Fenwick is a borough in Middlesex County, Connecticut, United States, in the town of Old Saybrook. The borough is part of the Lower Connecticut River Valley Planning Region. The population was 53 at the 2020 census, making it the least populous borough in Connecticut. Most of the borough is included in the Fenwick Historic District, listed on the National Register of Historic Places.

Fenwick is set off from the town center of Old Saybrook by a large cove crossed by a causeway. It is located exactly where the Connecticut River flows into Long Island Sound, and sits on the river's west side. The town has two lighthouses, the Inner and the Outer. The Inner is at the tip of Lynde Point, Fenwick's peninsula, and the Outer is a quarter mile off shore, connected by a rough jetty. The Outer Light is the lighthouse shown on many Connecticut license plates.

==Fenwick Historic District==
The Fenwick Historic District covers an area of approximately 195 acre and was added to the National Register of Historic Places in 1995. It includes 60 buildings in the center of Fenwick, as well as the Fenwick Golf Course.

Architecturally, the Fenwick Historic District is composed largely of Shingle-style residences from early in the century. The Historic District comprises the bulk of the community, however some residences were built in the 1950s in a more modern style. Of the district's 60 main buildings, 17 represent examples of the Shingle style, with some others in Queen Anne or Victorian styles. Frequent features include gable-on-hip roofs that encompass side porches with minimalist wood bracing, creating a sense of heaviness characteristic of the Shingle style.
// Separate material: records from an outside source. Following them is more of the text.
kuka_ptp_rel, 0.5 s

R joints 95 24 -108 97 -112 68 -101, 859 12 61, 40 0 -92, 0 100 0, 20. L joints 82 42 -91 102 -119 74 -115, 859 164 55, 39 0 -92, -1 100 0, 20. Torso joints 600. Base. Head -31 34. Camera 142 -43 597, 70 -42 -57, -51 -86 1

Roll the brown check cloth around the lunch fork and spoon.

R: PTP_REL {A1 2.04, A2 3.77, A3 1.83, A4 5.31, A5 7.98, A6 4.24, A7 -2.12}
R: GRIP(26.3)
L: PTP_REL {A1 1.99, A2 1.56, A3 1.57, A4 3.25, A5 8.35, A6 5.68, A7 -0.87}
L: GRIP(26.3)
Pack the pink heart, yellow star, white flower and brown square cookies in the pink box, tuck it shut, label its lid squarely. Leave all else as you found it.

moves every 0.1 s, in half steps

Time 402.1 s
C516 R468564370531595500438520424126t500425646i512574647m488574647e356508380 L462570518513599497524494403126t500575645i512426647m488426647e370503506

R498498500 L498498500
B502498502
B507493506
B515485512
Other frequently observed common architectural features include flares at the eaves of roofs, upper stories that overhang lower stories, and pent roofs over windows and doors. All of the three are typified in St. Mary's-By-the-Sea, a 1 and 1/2 story church building at 30 Agawam Avenue, designed by Francis Goodwin and built in 1883.
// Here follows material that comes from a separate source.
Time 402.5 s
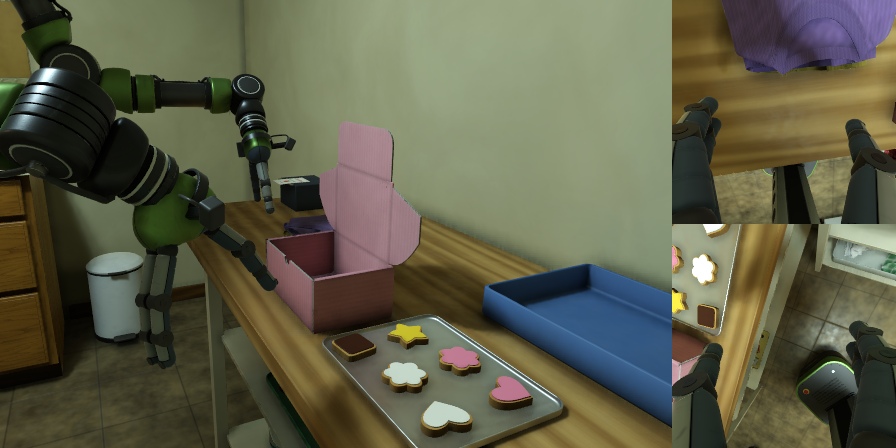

In the late 1800s The Fenwick Golf Course was created from several empty lots in the center of the district and is the site of the Stephen Potter Cup. The 9-hole golf course has changed layouts on several occasions, with the most recent re-design in the 1930s following acquisition of the course by the British manufacturer Armitage Shanks.

==Geography==
Fenwick is in the southeastern corner of Middlesex County and is bordered to the east by the Connecticut River and the south by Long Island Sound. The main road is CT 154, which goes over the bay on the north side of the borough and leads 2.5 mi to Old Saybrook Center.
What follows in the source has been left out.